Whether you’re processing ten data files or ten thousand, making your workflows run faster and cost less is always a goal. The Terra Workflow (aka “Batch”) team has been working on some cost and performance improvements. These aren’t available quite yet, but we wanted to give you a preview of two of the improvements that are in progress:
Less wait time to load Broad’s public genome references
One performance improvement that’s almost ready will speed things up if your workflow uses one of the Broad Institute’s public genome reference data. Until now, having to copy gigabytes of references to the virtual machine meant waiting a few minutes before a task started. To reduce the wait time, we’re adding a reference disk that is automatically mounted when using one or more of the Broad references (gs://gcp-public-data–broad-references/) in a workflow.
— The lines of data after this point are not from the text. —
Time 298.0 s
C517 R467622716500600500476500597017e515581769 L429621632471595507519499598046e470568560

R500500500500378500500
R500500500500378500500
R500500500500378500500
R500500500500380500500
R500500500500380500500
Since most references are quite large, it’s usually much faster to reference the file via an attached disk than to copy it onto the drive. Best of all, you don’t need to change anything to take advantage of this improvement.
Run workflows optimized with Google Pipelines API V1 on Terra
Using pipelines developed or optimized with Google Pipelines API V1? You’ll soon be able to use these pipelines in Terra. With Google Pipelines API V1, there were fewer machine options available, and some pipelines were developed and optimized with this in mind. A new option is in the works that will allow you to leverage Google Pipelines API V1 machine optimization within V2 – Terra’s current version.
Along with the aforementioned items, the team is also looking at Docker image caching. We hope you enjoyed this sneak peek of what’s coming next for workflows. Look for more on these improvements in future updates.